A study by the European Parliament in 2025 recommended that future improvements to the GHRSR should broaden the geographic and thematic scope to include more diverse violations and regions due to the current dominance of sanctions imposed on Russian nationals and entities. In addition, the report also mentions the lack of de-listing pathways (other than court challenges or death) which reduces incentives for behavioural change on the part of designees. Finally, the participation of civil society actors in proposing names for designation should be strengthened through the establishment of formal channels for proposals.

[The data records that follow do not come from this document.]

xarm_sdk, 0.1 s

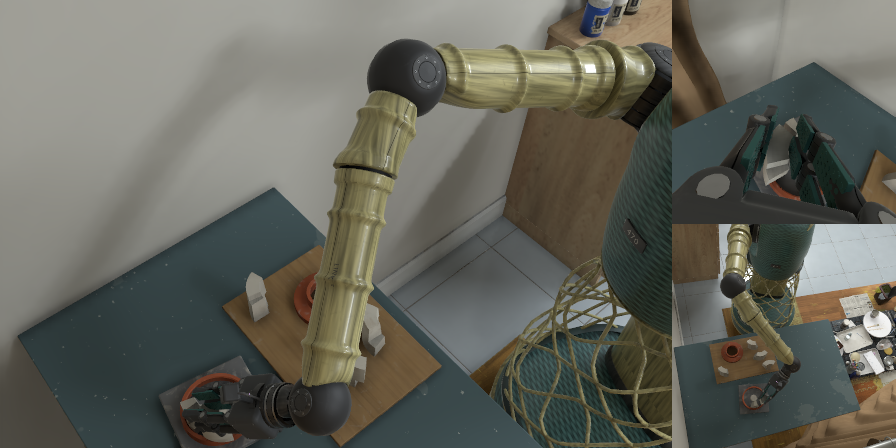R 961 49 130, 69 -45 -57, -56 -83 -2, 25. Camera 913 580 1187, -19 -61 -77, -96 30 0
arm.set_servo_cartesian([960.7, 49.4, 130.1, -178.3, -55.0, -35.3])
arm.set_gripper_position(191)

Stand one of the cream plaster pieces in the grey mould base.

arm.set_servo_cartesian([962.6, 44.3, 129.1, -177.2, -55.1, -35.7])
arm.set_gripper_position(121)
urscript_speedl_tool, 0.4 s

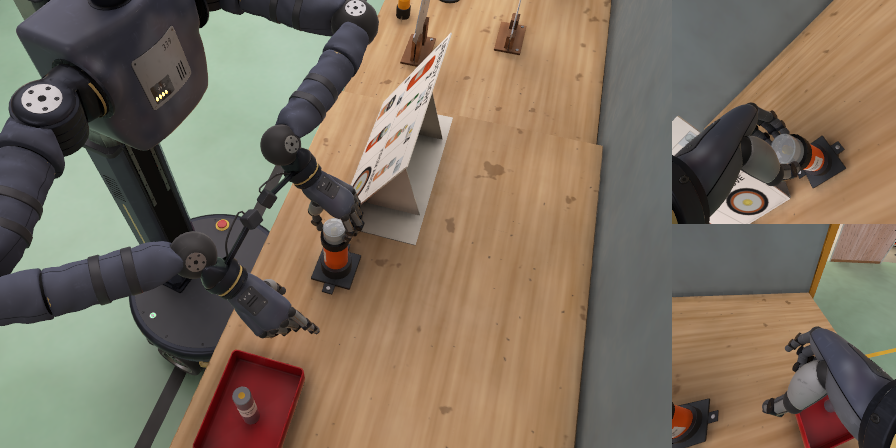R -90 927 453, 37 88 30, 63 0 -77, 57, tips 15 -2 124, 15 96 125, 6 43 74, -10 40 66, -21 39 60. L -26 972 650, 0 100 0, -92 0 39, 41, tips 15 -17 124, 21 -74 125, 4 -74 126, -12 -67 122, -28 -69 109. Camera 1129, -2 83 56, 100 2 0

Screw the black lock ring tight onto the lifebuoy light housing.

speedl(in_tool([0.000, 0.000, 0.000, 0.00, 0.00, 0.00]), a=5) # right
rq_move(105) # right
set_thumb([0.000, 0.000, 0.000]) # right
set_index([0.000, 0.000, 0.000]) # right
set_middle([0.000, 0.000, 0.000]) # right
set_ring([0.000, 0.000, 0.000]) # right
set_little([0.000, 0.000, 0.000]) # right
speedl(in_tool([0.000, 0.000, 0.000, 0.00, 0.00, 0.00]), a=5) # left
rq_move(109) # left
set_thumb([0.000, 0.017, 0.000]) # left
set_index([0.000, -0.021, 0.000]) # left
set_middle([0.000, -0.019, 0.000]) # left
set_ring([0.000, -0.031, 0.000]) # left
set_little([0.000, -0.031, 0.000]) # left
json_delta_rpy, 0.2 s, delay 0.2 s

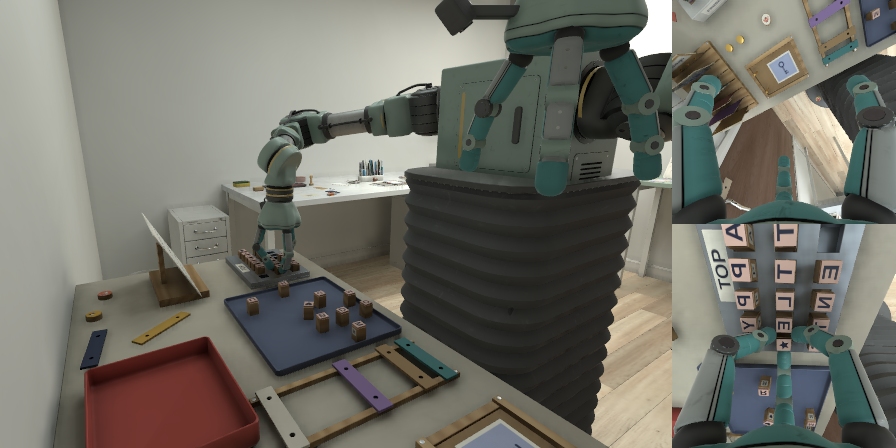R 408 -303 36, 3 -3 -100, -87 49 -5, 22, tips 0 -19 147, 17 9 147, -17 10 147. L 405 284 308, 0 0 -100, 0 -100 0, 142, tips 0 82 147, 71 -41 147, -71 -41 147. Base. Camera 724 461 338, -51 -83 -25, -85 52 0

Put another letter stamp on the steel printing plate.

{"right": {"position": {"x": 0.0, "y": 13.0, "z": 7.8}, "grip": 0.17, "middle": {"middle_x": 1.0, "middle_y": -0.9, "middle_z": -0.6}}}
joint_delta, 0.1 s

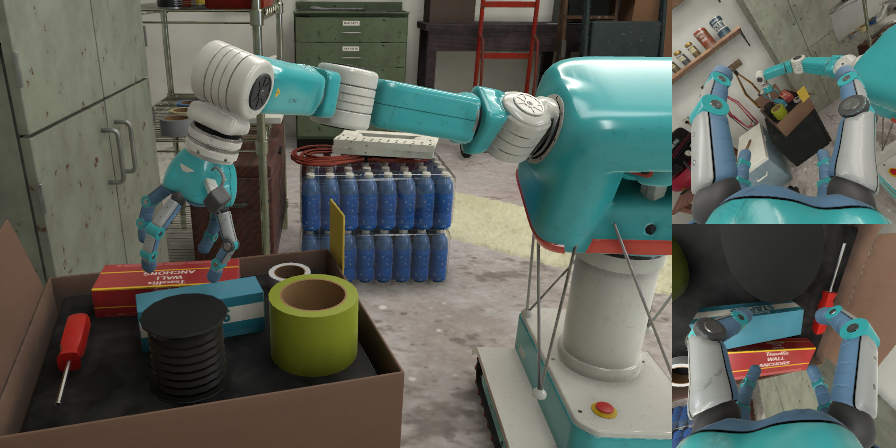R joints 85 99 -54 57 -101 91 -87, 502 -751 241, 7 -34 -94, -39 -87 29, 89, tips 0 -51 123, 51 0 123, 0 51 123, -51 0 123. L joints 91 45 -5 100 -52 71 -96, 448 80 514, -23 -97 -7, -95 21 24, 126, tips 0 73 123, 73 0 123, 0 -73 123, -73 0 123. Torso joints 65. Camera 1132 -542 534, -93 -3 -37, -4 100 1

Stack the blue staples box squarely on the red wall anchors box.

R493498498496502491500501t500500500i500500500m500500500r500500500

Based on the above mentioned challenges and recommendations, we might get the feeling that much remains to be done in this policy field. Nevertheless, the early legal initiatives, as well as the first coordination efforts among human rights sanctions regimes, should not be underestimated, because these are meaningful legal steps against international human rights abuses. Piece by piece, the international community is creating the legal mechanisms to finally give effect to the fundamental rights of human beings as envisaged in the Universal Declaration of Human Rights ratified almost 80 years ago.